Evidence of an Upper Bound on the Masses of Planets and its Implications for Giant Planet Formation

TL;DR

This paper suggests an upper mass limit of around 10 Jupiter masses for planets formed via core accretion, implying more massive objects likely form through gravitational instability, impacting our understanding of giant planet formation.

Contribution

It identifies a mass threshold distinguishing core accretion from gravitational instability in planet formation, challenging existing models predicting larger maximum masses.

Findings

Objects <~4 M_Jup orbit metal-rich stars, indicating core accretion.

Objects >~10 M_Jup do not share this property, suggesting a different formation process.

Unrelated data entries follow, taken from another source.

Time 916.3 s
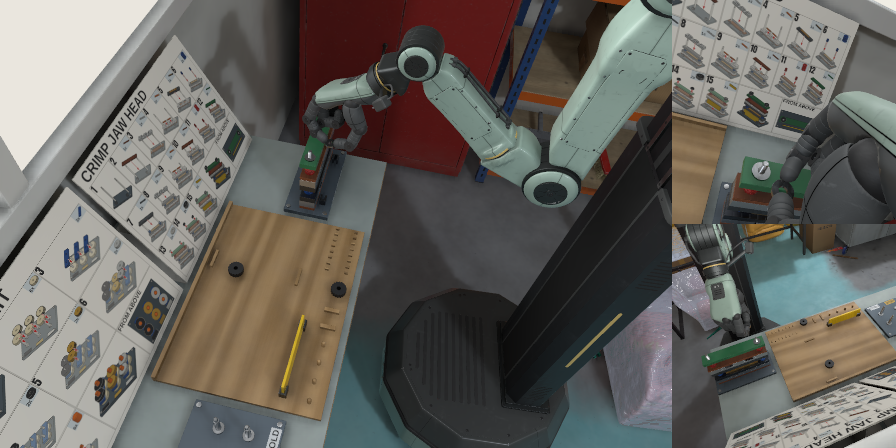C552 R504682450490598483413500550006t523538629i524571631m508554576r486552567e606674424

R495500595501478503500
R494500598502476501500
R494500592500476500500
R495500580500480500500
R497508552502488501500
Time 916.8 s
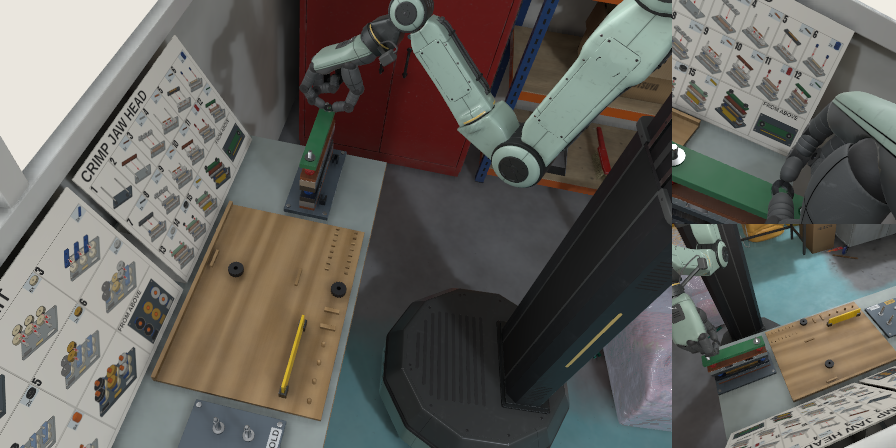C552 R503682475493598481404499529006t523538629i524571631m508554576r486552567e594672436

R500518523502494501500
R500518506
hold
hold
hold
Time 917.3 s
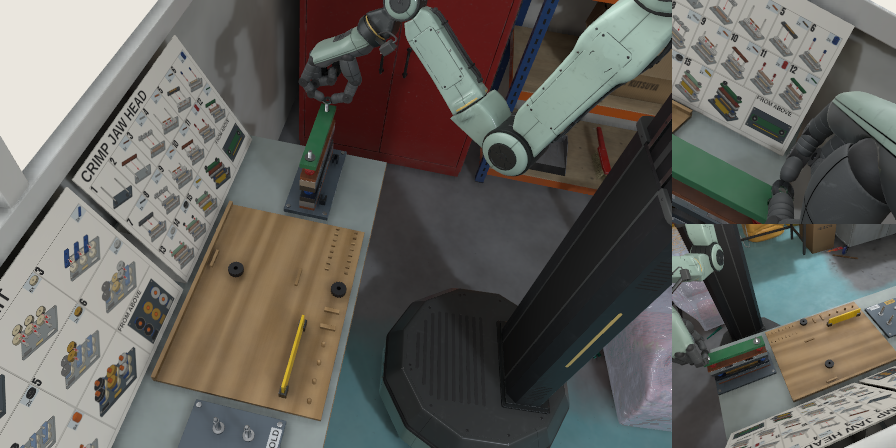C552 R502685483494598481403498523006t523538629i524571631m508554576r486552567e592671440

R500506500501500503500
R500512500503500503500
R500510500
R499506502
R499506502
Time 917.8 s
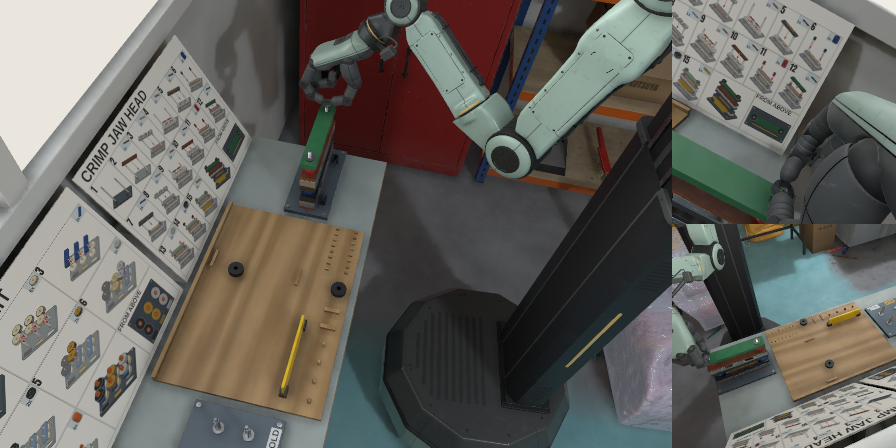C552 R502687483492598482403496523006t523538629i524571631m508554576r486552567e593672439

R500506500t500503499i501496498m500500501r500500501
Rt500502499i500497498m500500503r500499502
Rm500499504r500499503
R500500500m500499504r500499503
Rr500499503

Maximum mass for core accretion planets is less than 10 M_Jup.

Abstract

Celestial bodies with a mass of M ~ 10 M_Jup have been found orbiting nearby stars. It is unknown whether these objects formed like gas-giant planets through core accretion or like stars through gravitational instability. I show that objects with M <~ 4 M_Jup orbit metal-rich solar-type dwarf stars, a property associated with core accretion. Objects with M >~ 10 M_Jup do not share this property. This transition is coincident with a minimum in the occurrence rate of such objects, suggesting that the maximum mass of a celestial body formed through core accretion like a planet is less than 10 M_Jup. Consequently, objects with M >~ 10 M_Jup orbiting solar-type dwarf stars likely formed through gravitational instability and should not be thought of as planets. Theoretical models of giant planet formation in scaled minimum-mass solar nebula Shakura--Sunyaev disks with standard parameters tuned to produce giant planets predict a maximum mass nearly an order of magnitude larger. To prevent newly formed giant planets from growing larger than 10 M_Jup, protoplanetary disks must therefore be significantly less viscous or of lower mass than typically assumed during the runaway gas accretion stage of giant planet formation. Either effect would act to slow the Type I/II migration of planetary embryos/giant planets and promote their survival. These inferences are insensitive to the host star mass, planet formation location, or characteristic disk dissipation time.